The four hypotheses listed in Chapter 5 are:
H1 The more aware young people are of alcohol marketing, the more likely they are to have consumed alcohol.
H2 The more young people are involved in alcohol marketing, the more likely they are to have consumed alcohol.
H3 The more aware young people are of alcohol marketing, the more likely they are to drink alcohol in the next year.
H4 The more young people are involved in alcohol marketing, the more likely they are to drink alcohol in the next year.
These are bivariate hypotheses. However, if controlled for a third variable like gender, they become multivariate. In fact, for all four hypotheses, the bivariate association for females is slightly stronger than for males. This is the opposite of the relationship between awareness and brand importance for alcohol. Other variables that might be used as controls are whether or not their brothers, sisters or parents also drink alcohol and whether or not they smoke.
This chapter ran a multiple regression of total number of alcohol units last consumed against total importance of brands, total number of channels seen, total involvement and age at which the first alcoholic drink was taken. The resulting multiple R2 was very low. Using SPSS, check out the bivariate correlations between total units consumed and the other variables.

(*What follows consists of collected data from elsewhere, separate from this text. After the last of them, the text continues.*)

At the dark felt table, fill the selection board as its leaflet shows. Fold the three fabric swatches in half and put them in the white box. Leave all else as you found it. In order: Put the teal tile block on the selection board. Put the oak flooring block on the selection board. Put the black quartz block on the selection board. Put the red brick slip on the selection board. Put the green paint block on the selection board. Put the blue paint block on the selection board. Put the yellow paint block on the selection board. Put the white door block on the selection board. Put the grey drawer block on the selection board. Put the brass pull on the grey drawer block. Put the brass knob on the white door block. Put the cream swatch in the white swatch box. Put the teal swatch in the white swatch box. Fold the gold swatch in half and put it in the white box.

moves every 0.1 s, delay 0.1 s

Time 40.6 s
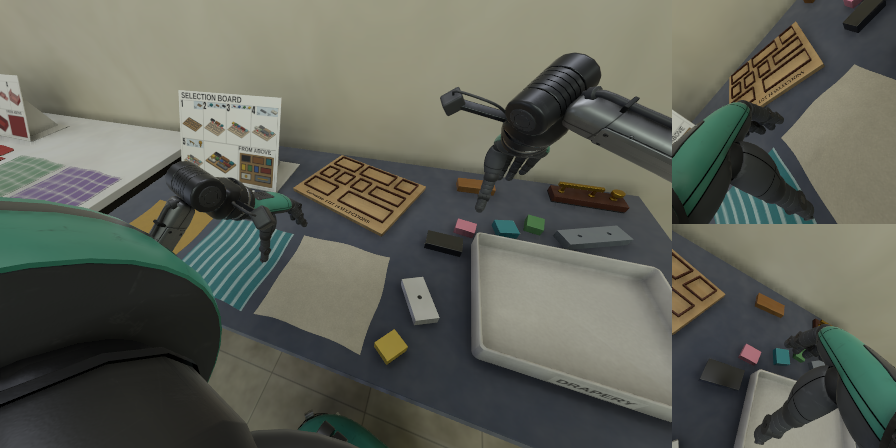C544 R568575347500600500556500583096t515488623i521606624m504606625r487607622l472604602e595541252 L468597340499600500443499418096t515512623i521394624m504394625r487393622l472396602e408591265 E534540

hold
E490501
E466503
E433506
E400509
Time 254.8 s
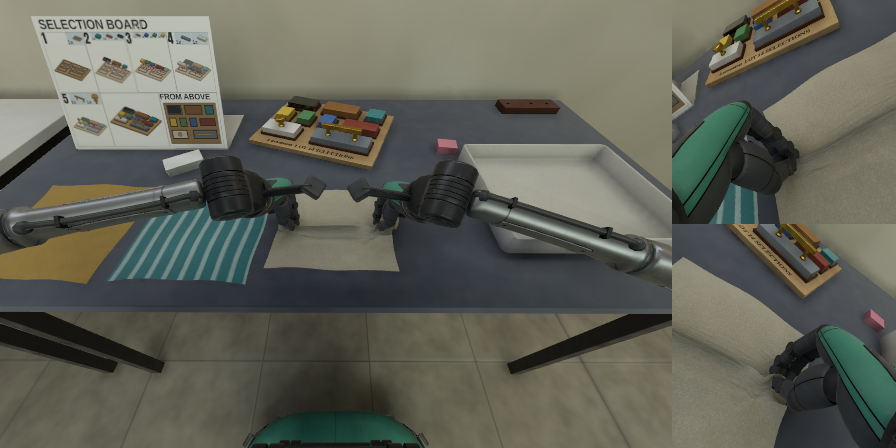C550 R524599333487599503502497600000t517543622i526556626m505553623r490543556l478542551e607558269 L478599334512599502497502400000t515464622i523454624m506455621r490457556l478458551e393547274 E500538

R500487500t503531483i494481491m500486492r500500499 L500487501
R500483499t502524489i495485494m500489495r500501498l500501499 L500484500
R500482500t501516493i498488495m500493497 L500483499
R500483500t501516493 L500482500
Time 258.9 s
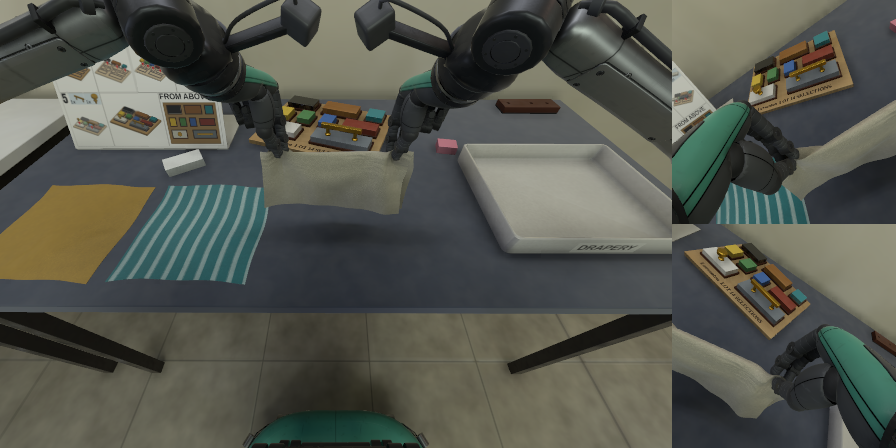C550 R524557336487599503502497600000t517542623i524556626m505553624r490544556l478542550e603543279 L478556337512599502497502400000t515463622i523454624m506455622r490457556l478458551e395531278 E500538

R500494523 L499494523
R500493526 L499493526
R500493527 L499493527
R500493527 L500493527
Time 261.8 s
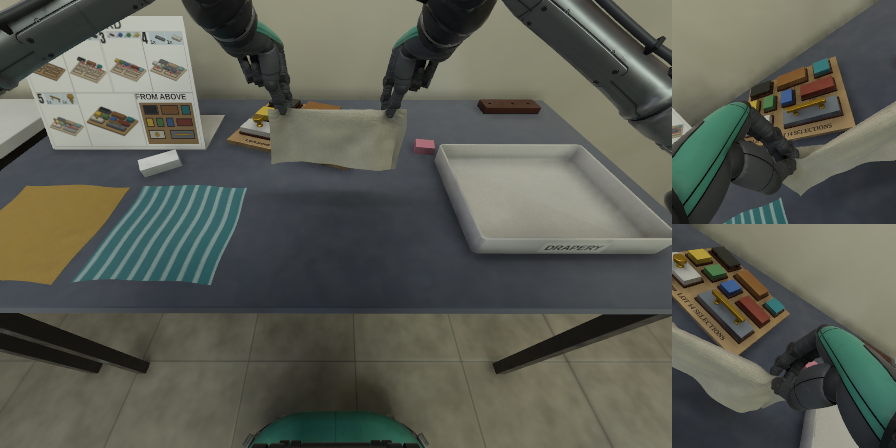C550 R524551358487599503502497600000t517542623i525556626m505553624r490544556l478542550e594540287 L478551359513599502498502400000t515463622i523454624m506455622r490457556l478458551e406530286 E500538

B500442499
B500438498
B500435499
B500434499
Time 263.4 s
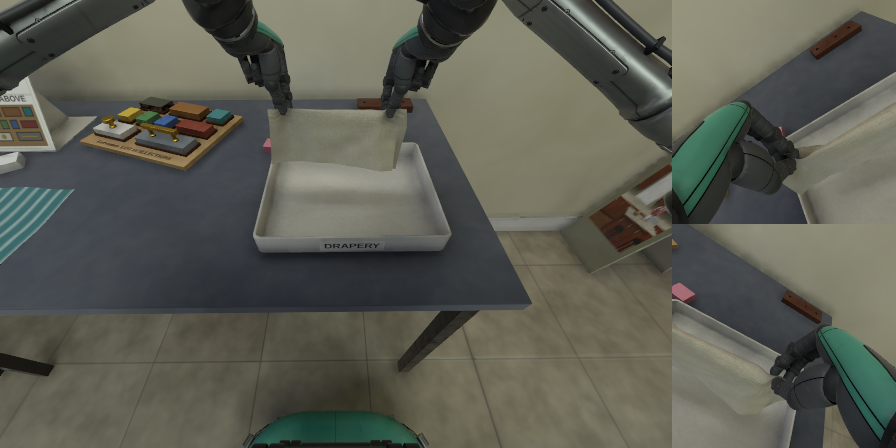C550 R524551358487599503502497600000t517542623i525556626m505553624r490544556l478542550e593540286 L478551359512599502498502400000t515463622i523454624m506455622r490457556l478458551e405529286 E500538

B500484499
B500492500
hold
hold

Figure 6.6 shows the SPSS results of a multiple regression of total units of alcohol last consumed against total importance of brands, total number of channels seen, total involvement and age at first alcoholic drink. The adjusted multiple R2 is very low at 0.095. The bivariate correlations between total units consumed and the other variables are:
Total importance of brands, r = 0.11
Total number of channels seen, r = 0.16
Total involvement, r = 0.29
Age at first alcoholic drink, r = 0.03
Only total involvement has any notable degree of correlation, although total number of channels seen would also be statistically significant if the cases were a random sample.

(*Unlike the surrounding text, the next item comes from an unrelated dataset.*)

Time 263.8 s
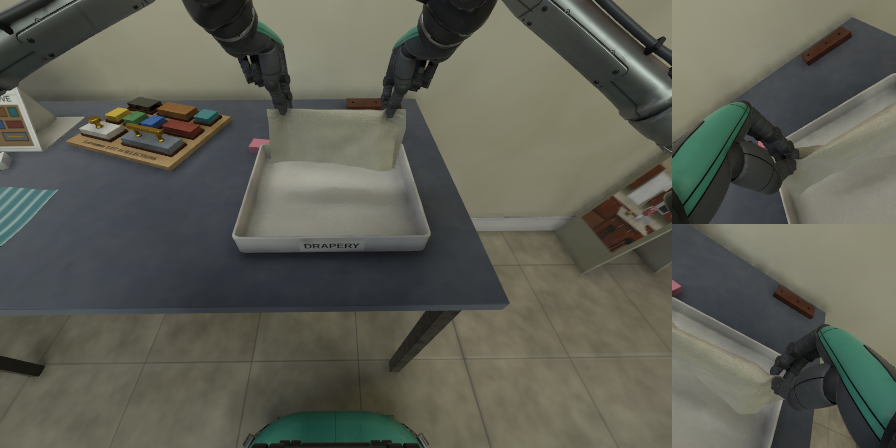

How can the status of any variable as ‘dependent’ or ‘independent’ be established?
For dependence techniques, it needs to be emphasized that it is the researcher who decides on the dependent or independent status of variables. The statistics themselves are blind to such allocations. Researchers will often conclude that one variable ‘accounts for’ a certain percentage of the variability on another variable, but the statistics themselves would also allow the ‘accounting for’ in the other direction or indeed that both share their variability. The dependent or independent status of the variables comes (or should come) from the research context of the researcher’s theoretical ideas, not from the statistics.
The appropriate use of regression-based techniques depends on a number of assumptions being met. Given that these are seldom met in their entirety, or not at all, to what extent has the use of regression been, in the words of Berk (2004: 203), a ‘disaster’?
For multiple regression to be legitimately performed, a number of conditions need to be met. First, there must be an adequate number of cases. Second, regression analysis assumes that the dependent variable is metric. Third, regression assumes that all metric variables are normally distributed. Fourth, multiple regression assumes linearity – that the data are best summarized with a straight line rather than a curved or oscillating one. The final assumption is that the independent variables are not themselves highly inter-correlated. If these assumptions are unexamined, then statistical analysis can easily become a misleading ritual. Readers of the results of regression analyses need to be warned if there are any issues with these assumptions. Quite apart from these statistical assumptions, there are often assumptions or decisions about the interpretation of the results. Thus it is often assumed that the variable selected as the ‘dependent’ variable in a regression equation is indeed an ‘outcome’ that is being studied; in reality, other interpretations are possible. Thus in Exercise 2 above it is being assumed that the total number of alcohol units last consumed is somehow a consequence of total importance of brands, total number of channels seen, total involvement and age at which the first alcoholic drink was taken. On another interpretation, however, the total number of alcohol units last consumed may be one of several independent factors that affect awareness of alcohol advertising, which is being taken as the dependent variable.
Apart from the selection of variables as dependent or independent, there is the issue of the meaningfulness of the final multiple R2. A result of R2 = 0.1 or even 0.2 may be interpreted as not important, not worthwhile or as a negative result. Researchers may be tempted, however, to say that the result is, nevertheless ‘statistically significant’ if the p-value is less than 0.05, which it is for R2 = 0.095 in Exercise 2. To argue that the relationship, therefore, ‘exists’ is overstating the case. The correlation is very, very small, even if it cannot be explained away as an outcome of random sampling variation.